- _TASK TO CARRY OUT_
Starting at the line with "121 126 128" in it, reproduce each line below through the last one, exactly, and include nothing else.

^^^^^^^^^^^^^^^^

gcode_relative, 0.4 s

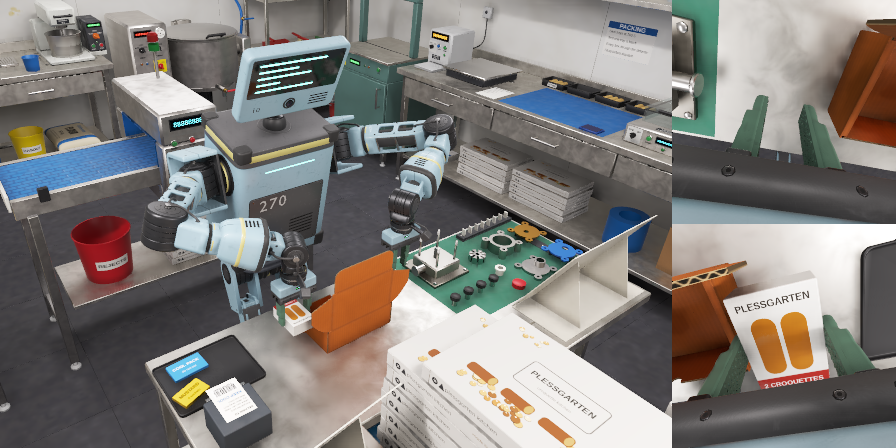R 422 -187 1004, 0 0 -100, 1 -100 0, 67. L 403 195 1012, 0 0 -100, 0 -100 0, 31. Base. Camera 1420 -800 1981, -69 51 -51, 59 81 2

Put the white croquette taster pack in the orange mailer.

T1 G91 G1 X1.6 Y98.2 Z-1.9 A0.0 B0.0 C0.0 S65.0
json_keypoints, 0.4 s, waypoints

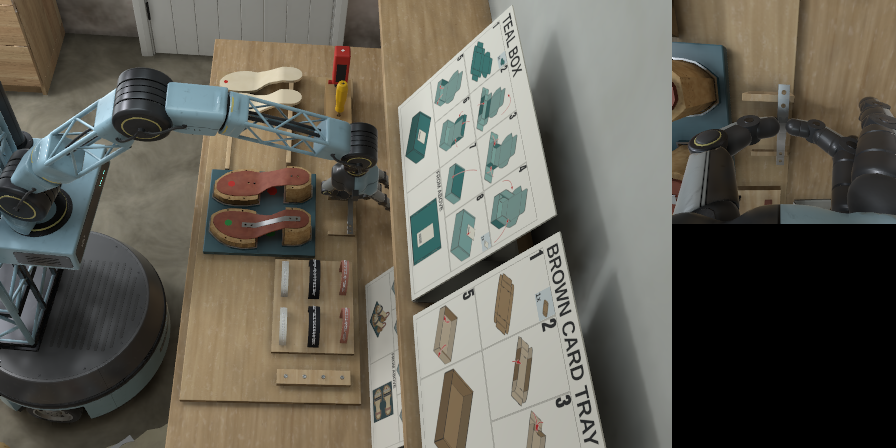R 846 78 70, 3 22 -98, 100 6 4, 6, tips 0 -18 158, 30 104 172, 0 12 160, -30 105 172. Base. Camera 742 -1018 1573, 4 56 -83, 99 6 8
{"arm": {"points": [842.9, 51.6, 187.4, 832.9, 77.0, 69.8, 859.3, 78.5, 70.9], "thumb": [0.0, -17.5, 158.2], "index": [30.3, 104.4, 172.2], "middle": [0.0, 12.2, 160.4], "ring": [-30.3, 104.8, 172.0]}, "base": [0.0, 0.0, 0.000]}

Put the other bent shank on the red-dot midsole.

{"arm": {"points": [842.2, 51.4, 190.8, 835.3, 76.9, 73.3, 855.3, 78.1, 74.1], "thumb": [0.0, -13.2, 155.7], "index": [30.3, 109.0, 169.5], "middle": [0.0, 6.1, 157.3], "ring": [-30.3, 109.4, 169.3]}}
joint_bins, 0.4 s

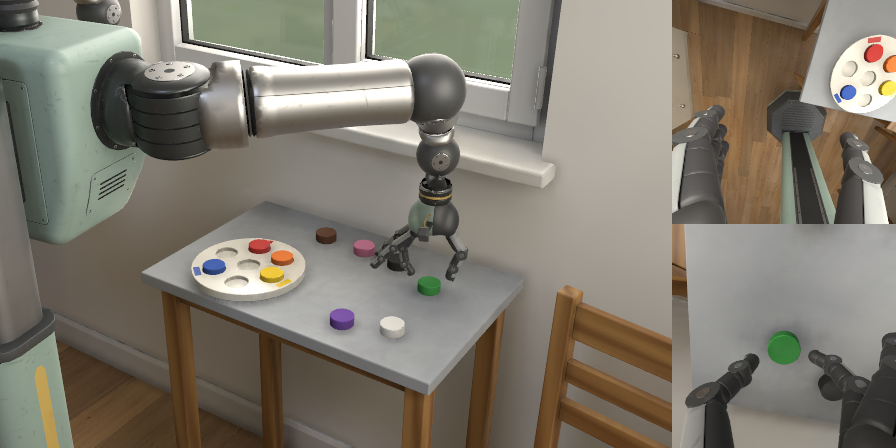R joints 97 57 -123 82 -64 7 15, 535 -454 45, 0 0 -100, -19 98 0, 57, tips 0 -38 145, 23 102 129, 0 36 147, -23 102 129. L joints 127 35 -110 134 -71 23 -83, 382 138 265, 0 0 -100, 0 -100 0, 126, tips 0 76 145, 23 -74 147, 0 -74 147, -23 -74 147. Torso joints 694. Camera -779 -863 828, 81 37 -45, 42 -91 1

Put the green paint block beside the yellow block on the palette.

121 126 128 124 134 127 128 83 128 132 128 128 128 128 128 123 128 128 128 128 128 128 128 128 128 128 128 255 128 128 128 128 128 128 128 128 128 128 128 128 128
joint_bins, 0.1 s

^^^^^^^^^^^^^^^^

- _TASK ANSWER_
121 126 128 124 134 127 128 83 128 132 128 128 128 128 128 123 128 128 128 128 128 128 128 128 128 128 128 255 128 128 128 128 128 128 128 128 128 128 128 128 128
joint_bins, 0.1 s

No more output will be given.